Strode was a little below average height but broad-shouldered and heavily muscled, with symbols of his sexual prowess tattooed on his biceps. His hair was brown and cut in a bowl haircut, with his nape shaved and pale hairless patches around the ears. His mustachios were impressive but not nearly as sensational as Gawbyan’s. Martinez expected to find his department in spotless condition, since Strode would have had warning that the captain was on the prowl since he’d arrived in Zhang’s domain. He wasn’t disappointed.
“Have you made any progress with your 77–12?” Martinez asked.
“I have, my lord.”
Strode called up the log on one of his displays. Martinez copied it to his sleeve display and asked Strode to accompany him on a brief tour to a lower deck. He paused by one of the deck access panels, marked by a trompe l’oeil niche on the wall, with Jukes’s painting of a graceful one-handled vase. Martinez looked again at the annotation in the 77–12.
“According to your log,” Martinez said, “you’ve replaced the transformer under Main Access 8-14. Open the access, please.”
Not looking the least bit pleased, Strode tapped codes into the access locks and the floor panel rose on its pneumatics. An electric hum shivered up through the deck. The scent of grease and ozone rose from the utility compartment, and lights came on automatically.
Martinez turned to Lord Phillips. “My lord,” he said, “would you be so kind as to go into the compartment and read me the serial number on the transformer.”
Without offering a word, Phillips slid through the deck access. Crouched in the narrow space, he found the serial number and read it off.
The number wasn’t the same as in Strode’s 77–12.
“Thank you, Lord Lieutenant,” Martinez said, staring hard into Strode’s fixed, angry face. “You can come up now.”
Phillips rose and brushed grime off his dress trousers.
“Close the access, please,” Martinez said.
Strode did so.
“Strode,” Martinez said, “you are reprimanded for yarning your log.

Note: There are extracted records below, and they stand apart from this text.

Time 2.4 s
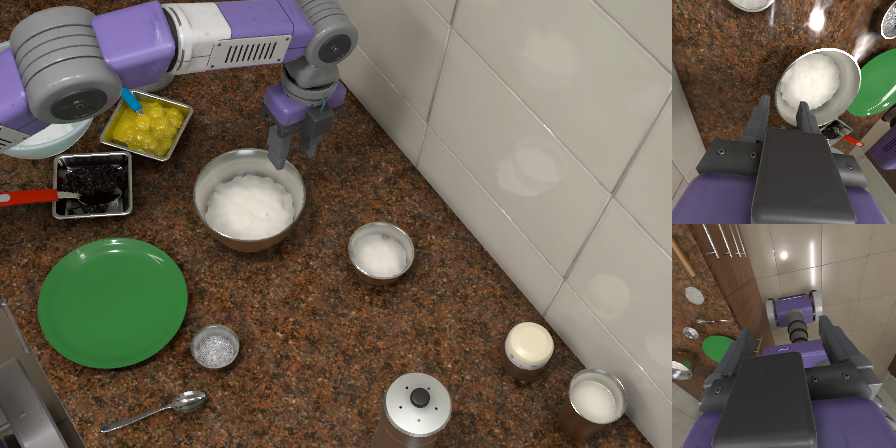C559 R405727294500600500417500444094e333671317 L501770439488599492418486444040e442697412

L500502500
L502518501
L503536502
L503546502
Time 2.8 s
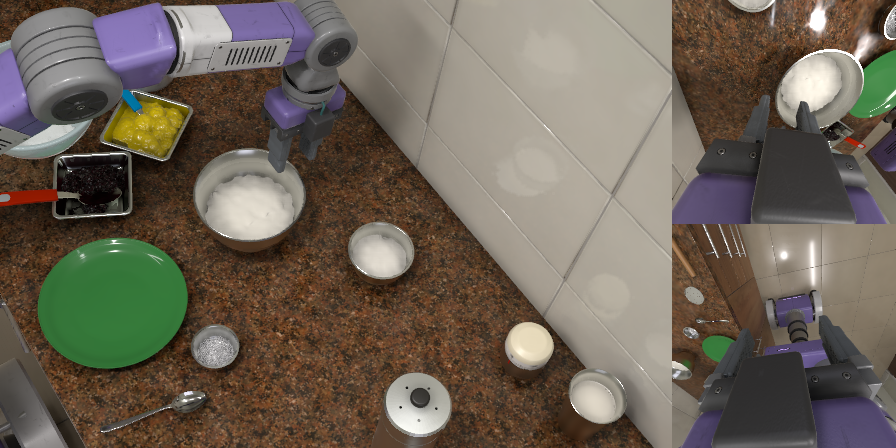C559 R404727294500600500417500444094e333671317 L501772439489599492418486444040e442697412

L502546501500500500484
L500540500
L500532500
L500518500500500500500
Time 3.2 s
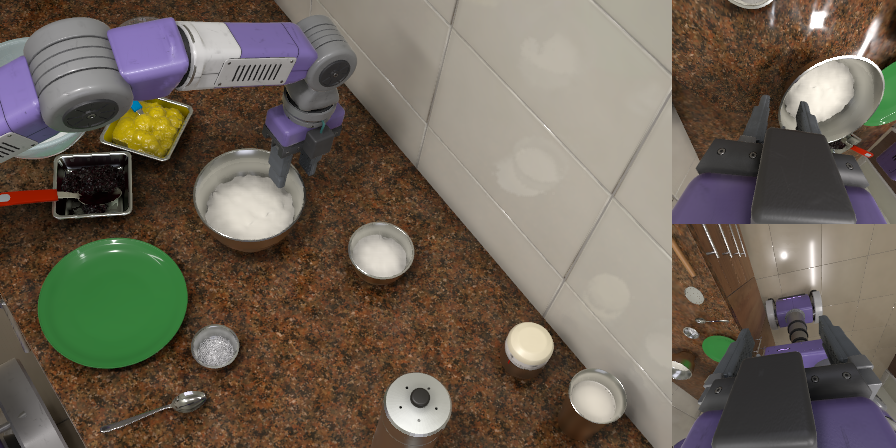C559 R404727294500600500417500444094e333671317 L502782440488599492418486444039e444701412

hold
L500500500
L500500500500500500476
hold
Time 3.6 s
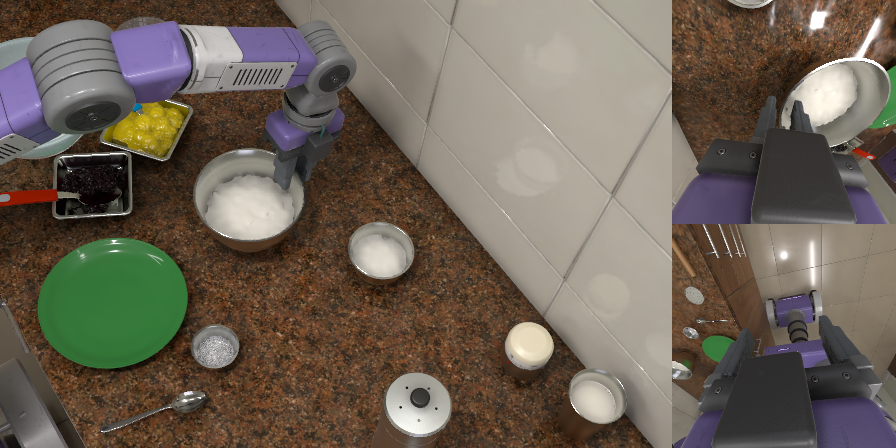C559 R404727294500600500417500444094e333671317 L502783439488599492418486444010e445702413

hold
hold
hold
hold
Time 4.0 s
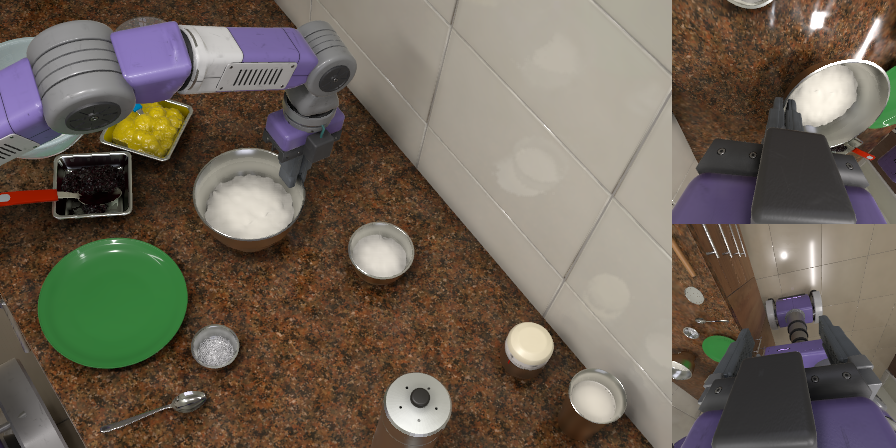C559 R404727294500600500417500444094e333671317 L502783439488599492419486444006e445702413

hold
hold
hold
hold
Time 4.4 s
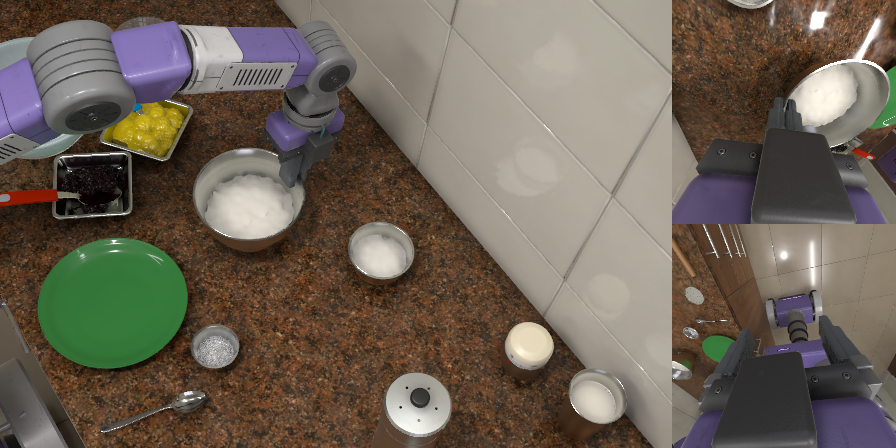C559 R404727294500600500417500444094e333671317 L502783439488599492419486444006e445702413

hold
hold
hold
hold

Iwill check the 77-12s, and from this point forward I will check yours in particular.”
Sullen anger still burned in Strode’s eyes. “My lord,” he said, “the serial number was…provisional. I hadn’t had the chance to check the correct number.”
“See that your logs are less provisional in the future,” Martinez said. “I’d rather have no information at all than information that’s misleading. You are dismissed.”
He walked off while Marsden was still noting the reprimand on his datapad. Phillips followed.
“You’ll have to check those logs yourself, Lieutenant,” Martinez told him. “Those forms are going to be full of yarns otherwise.”
“Yes, my lord,” Phillips murmured.
“Come to my office for coffee,” Martinez said.
The coffee break was not a success. Martinez knew that Phillips was one of Fletcher’s protégés, that the Phillips clan were clients to the Gombergs, and that Phillips, like Fletcher, had been born on Sandama, though like the captain, he’d spent most of his life on Zanshaa. Martinez hoped to discuss Fletcher, but Phillips’s responses were barely audible, and so terse and monosyllabic that Martinez gave up the task as hopeless and sent Phillips about his business.